In one embodiment, the removing of the vessel branch intersection comprises:
taking the blood vessel central line graph which is in the retinal quadrant region and subjected to binarization processing as a region of interest ROI image;
performing morphological operation on the ROI image to find all branch intersections in the blood vessel tree, and constructing a planar disc-shaped structural element with a specified radius of 2;
and performing dilation operation and phase inversion on all branch intersections to obtain an intersection template map, and performing phase inversion on the ROI image and the intersection template map to obtain a blood vessel tree map with branch points removed.
Since the vessel tree has complex longitudinal intersection and many branches, the present embodiment processes the intersection points between the vessels before the curvature calculation.

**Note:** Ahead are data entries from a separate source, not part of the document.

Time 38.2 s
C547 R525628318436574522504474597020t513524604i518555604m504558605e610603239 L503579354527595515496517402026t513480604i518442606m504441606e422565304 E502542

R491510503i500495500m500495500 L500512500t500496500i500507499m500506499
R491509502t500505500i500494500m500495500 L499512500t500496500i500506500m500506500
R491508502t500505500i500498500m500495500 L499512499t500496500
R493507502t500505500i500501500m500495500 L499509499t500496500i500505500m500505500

In one embodiment, said calculating a curvature of said vessel branch comprises:
as shown in fig. 9a, extracting n segments of smoothed branch vessel curves in a vessel tree, defining a vessel as a curve, performing curve fitting on each curve to approximate a certain segment of circular arc on a circle, and using the size of pixel points of k pairs, k >7 (generally, 8-12 is better in fitting effect) as a chain code; and after the calculation area is determined, performing circle fitting on the blood vessel curve segment by adopting a least square method to obtain an equivalent circle radius R on the corresponding pixel point, wherein the curvature value is 1/R. The calculated curvature distribution of the vessel is shown in fig. 9 b.
According to the embodiment of the invention, the extraction of the fundus image and the optic disc can be rapidly and accurately finished through the pre-trained deep learning neural network.

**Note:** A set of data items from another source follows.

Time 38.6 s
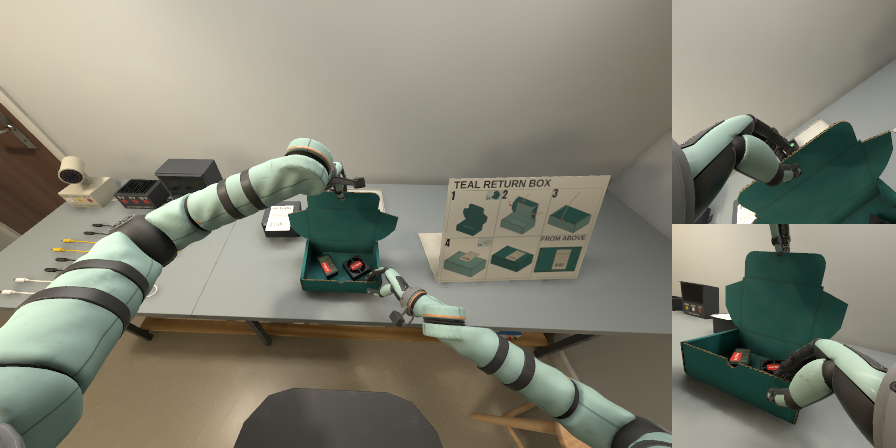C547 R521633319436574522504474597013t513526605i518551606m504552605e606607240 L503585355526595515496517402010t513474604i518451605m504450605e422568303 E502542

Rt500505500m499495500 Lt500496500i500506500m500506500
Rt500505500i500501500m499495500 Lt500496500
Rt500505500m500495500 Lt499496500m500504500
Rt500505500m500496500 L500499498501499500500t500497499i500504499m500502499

The method for determining the retinal vessel tortuosity provided by the embodiment of the invention comprises the steps of constructing the full convolution depth neural network, wherein the full convolution depth neural network can divide vessels and optic discs from an eye fundus image to obtain a target eye fundus image, dividing the vessels and the optic discs in the target eye fundus image from the target eye fundus image by applying the full convolution depth neural network, and determining the tortuosity of the vessels in the target eye fundus image according to the vessels and the optic discs in the target eye fundus image, so that the retinal vessel tortuosity can be automatically determined based on the full convolution depth neural network, and the retinal vessel tortuosity identification efficiency can be improved.
Having described embodiments of the present invention, the foregoing description is intended to be exemplary, not exhaustive, and not limited to the embodiments disclosed. Many modifications and variations will be apparent to those of ordinary skill in the art without departing from the scope and spirit of the described embodiments. The terminology used herein is chosen in order to best explain the principles of the embodiments, the practical application, or improvements made to the technology in the marketplace, or to enable others of ordinary skill in the art to understand the embodiments disclosed herein.

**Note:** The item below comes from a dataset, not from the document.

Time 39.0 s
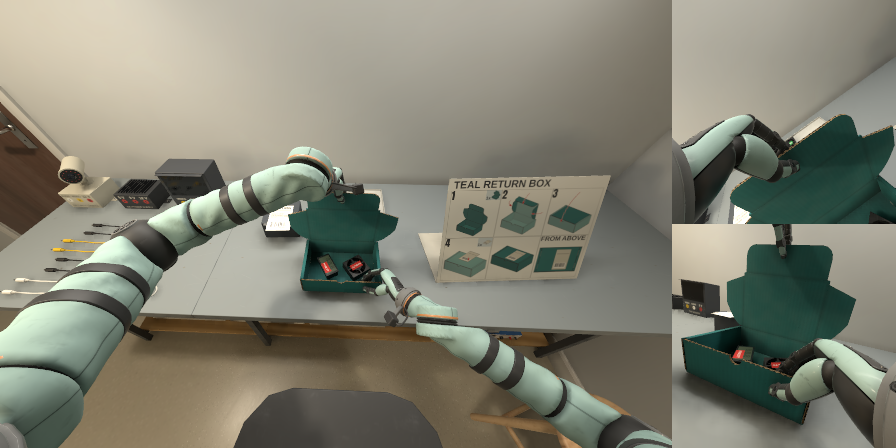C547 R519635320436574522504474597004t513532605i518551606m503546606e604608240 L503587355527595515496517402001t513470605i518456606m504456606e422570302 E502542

Other embodiments of the disclosure will be apparent to those skilled in the art from consideration of the specification and practice of the disclosure disclosed herein. This application is intended to cover any variations, uses, or adaptations of the disclosure following, in general, the principles of the disclosure and including such departures from the present disclosure as come within known or customary practice within the art to which the disclosure pertains.